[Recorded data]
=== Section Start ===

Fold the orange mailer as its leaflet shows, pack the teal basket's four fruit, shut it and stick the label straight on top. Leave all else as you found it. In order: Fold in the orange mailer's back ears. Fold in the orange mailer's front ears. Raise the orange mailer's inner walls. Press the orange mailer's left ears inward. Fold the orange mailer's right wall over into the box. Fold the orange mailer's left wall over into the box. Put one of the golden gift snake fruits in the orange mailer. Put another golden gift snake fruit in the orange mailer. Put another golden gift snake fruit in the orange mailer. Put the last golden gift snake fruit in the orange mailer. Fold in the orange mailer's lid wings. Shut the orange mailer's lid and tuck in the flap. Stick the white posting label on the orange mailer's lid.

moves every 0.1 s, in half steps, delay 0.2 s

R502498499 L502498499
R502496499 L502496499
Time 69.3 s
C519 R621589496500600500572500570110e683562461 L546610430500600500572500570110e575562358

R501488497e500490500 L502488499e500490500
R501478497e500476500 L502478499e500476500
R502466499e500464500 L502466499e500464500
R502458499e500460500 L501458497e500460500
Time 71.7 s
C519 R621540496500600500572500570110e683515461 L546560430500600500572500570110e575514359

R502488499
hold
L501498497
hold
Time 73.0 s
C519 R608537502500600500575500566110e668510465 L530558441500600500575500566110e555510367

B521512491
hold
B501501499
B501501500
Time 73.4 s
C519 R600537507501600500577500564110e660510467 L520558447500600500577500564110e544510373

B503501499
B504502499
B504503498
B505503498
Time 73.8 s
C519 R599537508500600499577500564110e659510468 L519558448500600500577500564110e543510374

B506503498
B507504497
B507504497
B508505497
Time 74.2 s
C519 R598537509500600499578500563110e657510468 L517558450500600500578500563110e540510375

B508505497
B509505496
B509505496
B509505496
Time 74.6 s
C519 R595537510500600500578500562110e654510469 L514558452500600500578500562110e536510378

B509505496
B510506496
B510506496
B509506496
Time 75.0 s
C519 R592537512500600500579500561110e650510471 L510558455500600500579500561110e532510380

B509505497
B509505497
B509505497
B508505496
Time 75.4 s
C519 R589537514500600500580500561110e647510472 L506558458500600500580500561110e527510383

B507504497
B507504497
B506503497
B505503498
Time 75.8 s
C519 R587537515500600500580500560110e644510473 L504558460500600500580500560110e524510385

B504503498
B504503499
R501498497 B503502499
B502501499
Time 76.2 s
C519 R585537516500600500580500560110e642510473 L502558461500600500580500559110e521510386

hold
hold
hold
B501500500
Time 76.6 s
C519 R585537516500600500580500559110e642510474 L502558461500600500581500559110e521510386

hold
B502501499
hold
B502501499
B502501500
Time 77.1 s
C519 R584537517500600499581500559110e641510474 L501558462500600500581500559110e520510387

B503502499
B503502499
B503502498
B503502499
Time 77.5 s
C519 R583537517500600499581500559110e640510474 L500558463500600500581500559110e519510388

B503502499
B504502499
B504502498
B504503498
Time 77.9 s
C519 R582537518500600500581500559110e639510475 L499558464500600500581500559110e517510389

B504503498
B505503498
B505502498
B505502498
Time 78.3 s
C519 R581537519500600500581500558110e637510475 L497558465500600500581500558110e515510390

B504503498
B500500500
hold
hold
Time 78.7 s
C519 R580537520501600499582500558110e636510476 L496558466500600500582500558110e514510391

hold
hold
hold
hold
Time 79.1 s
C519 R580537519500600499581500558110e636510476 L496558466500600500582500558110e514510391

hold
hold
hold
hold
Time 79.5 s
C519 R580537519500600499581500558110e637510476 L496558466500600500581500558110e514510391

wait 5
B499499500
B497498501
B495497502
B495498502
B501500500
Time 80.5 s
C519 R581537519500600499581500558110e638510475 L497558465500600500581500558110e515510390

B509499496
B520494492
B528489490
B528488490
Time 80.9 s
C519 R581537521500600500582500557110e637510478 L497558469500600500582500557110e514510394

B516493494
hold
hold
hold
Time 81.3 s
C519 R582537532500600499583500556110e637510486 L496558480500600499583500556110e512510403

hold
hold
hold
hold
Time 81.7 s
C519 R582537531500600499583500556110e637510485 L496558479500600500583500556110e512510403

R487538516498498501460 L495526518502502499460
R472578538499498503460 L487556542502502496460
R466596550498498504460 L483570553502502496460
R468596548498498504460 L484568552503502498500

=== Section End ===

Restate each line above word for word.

Fold the orange mailer as its leaflet shows, pack the teal basket's four fruit, shut it and stick the label straight on top. Leave all else as you found it. In order: Fold in the orange mailer's back ears. Fold in the orange mailer's front ears. Raise the orange mailer's inner walls. Press the orange mailer's left ears inward. Fold the orange mailer's right wall over into the box. Fold the orange mailer's left wall over into the box. Put one of the golden gift snake fruits in the orange mailer. Put another golden gift snake fruit in the orange mailer. Put another golden gift snake fruit in the orange mailer. Put the last golden gift snake fruit in the orange mailer. Fold in the orange mailer's lid wings. Shut the orange mailer's lid and tuck in the flap. Stick the white posting label on the orange mailer's lid.

moves every 0.1 s, in half steps, delay 0.2 s

R502498499 L502498499
R502496499 L502496499
Time 69.3 s
C519 R621589496500600500572500570110e683562461 L546610430500600500572500570110e575562358

R501488497e500490500 L502488499e500490500
R501478497e500476500 L502478499e500476500
R502466499e500464500 L502466499e500464500
R502458499e500460500 L501458497e500460500
Time 71.7 s
C519 R621540496500600500572500570110e683515461 L546560430500600500572500570110e575514359

R502488499
hold
L501498497
hold
Time 73.0 s
C519 R608537502500600500575500566110e668510465 L530558441500600500575500566110e555510367

B521512491
hold
B501501499
B501501500
Time 73.4 s
C519 R600537507501600500577500564110e660510467 L520558447500600500577500564110e544510373

B503501499
B504502499
B504503498
B505503498
Time 73.8 s
C519 R599537508500600499577500564110e659510468 L519558448500600500577500564110e543510374

B506503498
B507504497
B507504497
B508505497
Time 74.2 s
C519 R598537509500600499578500563110e657510468 L517558450500600500578500563110e540510375

B508505497
B509505496
B509505496
B509505496
Time 74.6 s
C519 R595537510500600500578500562110e654510469 L514558452500600500578500562110e536510378

B509505496
B510506496
B510506496
B509506496
Time 75.0 s
C519 R592537512500600500579500561110e650510471 L510558455500600500579500561110e532510380

B509505497
B509505497
B509505497
B508505496
Time 75.4 s
C519 R589537514500600500580500561110e647510472 L506558458500600500580500561110e527510383

B507504497
B507504497
B506503497
B505503498
Time 75.8 s
C519 R587537515500600500580500560110e644510473 L504558460500600500580500560110e524510385

B504503498
B504503499
R501498497 B503502499
B502501499
Time 76.2 s
C519 R585537516500600500580500560110e642510473 L502558461500600500580500559110e521510386

hold
hold
hold
B501500500
Time 76.6 s
C519 R585537516500600500580500559110e642510474 L502558461500600500581500559110e521510386

hold
B502501499
hold
B502501499
B502501500
Time 77.1 s
C519 R584537517500600499581500559110e641510474 L501558462500600500581500559110e520510387

B503502499
B503502499
B503502498
B503502499
Time 77.5 s
C519 R583537517500600499581500559110e640510474 L500558463500600500581500559110e519510388

B503502499
B504502499
B504502498
B504503498
Time 77.9 s
C519 R582537518500600500581500559110e639510475 L499558464500600500581500559110e517510389

B504503498
B505503498
B505502498
B505502498
Time 78.3 s
C519 R581537519500600500581500558110e637510475 L497558465500600500581500558110e515510390

B504503498
B500500500
hold
hold
Time 78.7 s
C519 R580537520501600499582500558110e636510476 L496558466500600500582500558110e514510391

hold
hold
hold
hold
Time 79.1 s
C519 R580537519500600499581500558110e636510476 L496558466500600500582500558110e514510391

hold
hold
hold
hold
Time 79.5 s
C519 R580537519500600499581500558110e637510476 L496558466500600500581500558110e514510391

wait 5
B499499500
B497498501
B495497502
B495498502
B501500500
Time 80.5 s
C519 R581537519500600499581500558110e638510475 L497558465500600500581500558110e515510390

B509499496
B520494492
B528489490
B528488490
Time 80.9 s
C519 R581537521500600500582500557110e637510478 L497558469500600500582500557110e514510394

B516493494
hold
hold
hold
Time 81.3 s
C519 R582537532500600499583500556110e637510486 L496558480500600499583500556110e512510403

hold
hold
hold
hold
Time 81.7 s
C519 R582537531500600499583500556110e637510485 L496558479500600500583500556110e512510403

R487538516498498501460 L495526518502502499460
R472578538499498503460 L487556542502502496460
R466596550498498504460 L483570553502502496460
R468596548498498504460 L484568552503502498500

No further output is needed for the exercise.